John B. Dos Passos, an authority on stock exchange law, says: "The next statute passed in the reign of James the First, more than 300 years later (1604) regulates the calling of Brokers with greater detail than the first act and clearly shows, by the use of the words 'merchandise and wares' that down to this period the Broker in money, stock, and funds had no legal existence. . . It was not until the latter part of the seventeenth century, when the East India Company came prominently before the public, that trading or speculating in stock became an established business in England; and the term 'Broker,' which had then a well-understood meaning was promptly transferred to those persons who were employed to buy or sell stocks or shares, and who thenceforth became known as 'stock-brokers.'"
In 1697 owing to the "unjust practices and designs" of Brokers and Stock-jobbers in selling tallies, bank stock, bank bills, shares and interest in joint stock, a stringent act was passed permitting only sworn appointees to act as Brokers. In the reigns of William Ill., Anne and George, statutes were passed regulating the practice and trade of Brokers.

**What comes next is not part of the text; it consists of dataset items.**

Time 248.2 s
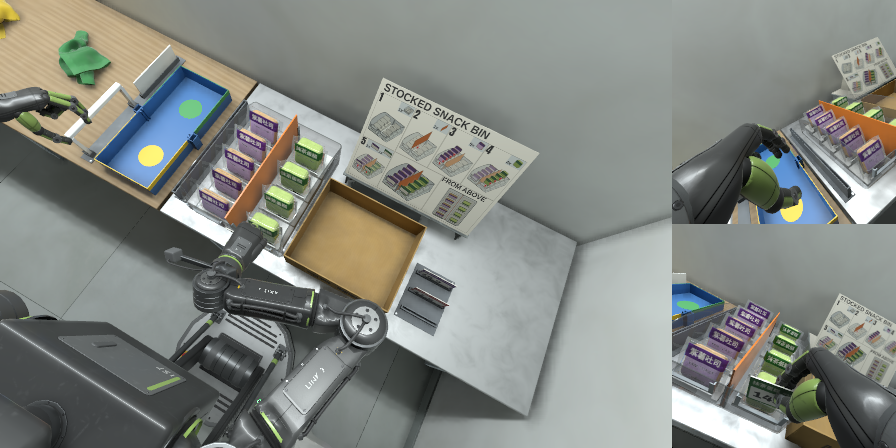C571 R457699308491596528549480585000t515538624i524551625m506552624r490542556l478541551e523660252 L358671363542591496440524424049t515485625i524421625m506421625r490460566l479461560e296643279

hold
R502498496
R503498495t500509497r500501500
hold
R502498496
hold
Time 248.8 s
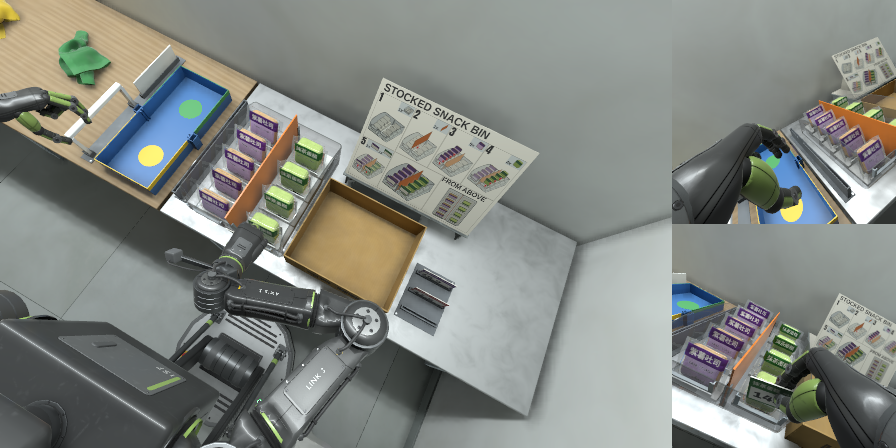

An early legal writer describing Stockbrokers, said: "Stockbrokers are persons who confine their transactions to the buying and selling of property in the public funds and other securities for money, and they are employed by the proprietors or holders of the said securities. Of late years, owing to the prodigious increase of the funded debt of the nation, commonly called the stock, they are become a very numerous and considerable body, and have built by subscription, a room near the Bank, wherein they meet to transact business with their principals, and with each other; and to prepare and settle their proceedings before they go to the transfer-offices at the Bank, the South Sea and India houses, thereby preventing a great deal of confusion at the public offices, where the concourse of people is so great during the hours of transferring stock that if the business was not prepared beforehand it would be impossible to transact it within the given time."

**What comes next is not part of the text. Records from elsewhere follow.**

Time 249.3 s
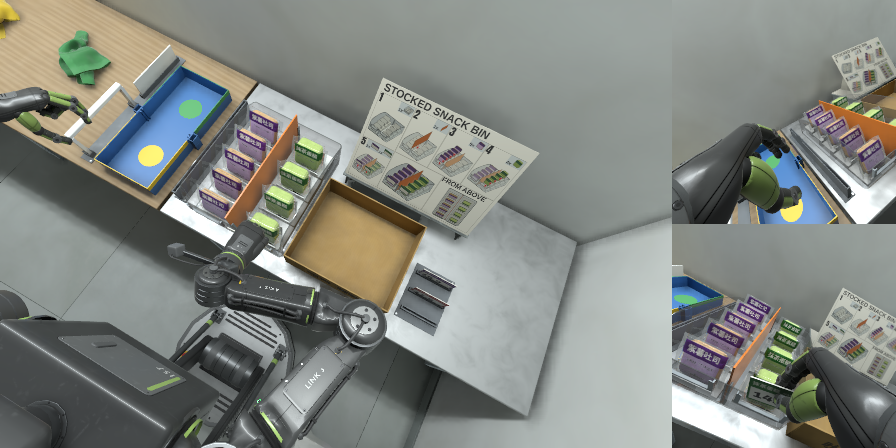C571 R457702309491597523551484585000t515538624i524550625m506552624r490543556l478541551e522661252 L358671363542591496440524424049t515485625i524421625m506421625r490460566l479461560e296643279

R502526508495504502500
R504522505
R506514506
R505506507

The advantage of having a Broker as an intermediary was recognized by merchants many centuries ago. A sixteenth century writer on the law says: "It is an old proverb, and very true, that between what you will buy? and what you will sell? there is twenty in the hundred differing in the price, which is the cause that all the nations do more effect to sell their commodities with reputation by means of Brokers than we do; for that which seems to be gotten thereby is more than double lost another way. Besides, that by that course many differences are prevented which arise between man and man in their bargains or verbal contracts; for the testimony of a sworn Broker and his book together is sufficient to end the same."
Dealings in Stock certificates constitute the main business of Stock-brokers, but the origin of stock certificates has not been satisfactorily traced beyond the middle of the seventeenth century. Property in this form was not known to the ancient law. While mercantile or commercial corporations existed among the Romans, history gives us no information regarding their character or methods of conduct.
Ang. & Ames on Corporations (10th ed.) Ch. 18, Sec. 26, says: "A Collegium Mercatorum existed at Rome 493 B. C, but the modern bourse from the Latin bursa, a purse, originated about the fifteenth century. Bourges and Amsterdam contend for the honor of having erected the first bourse."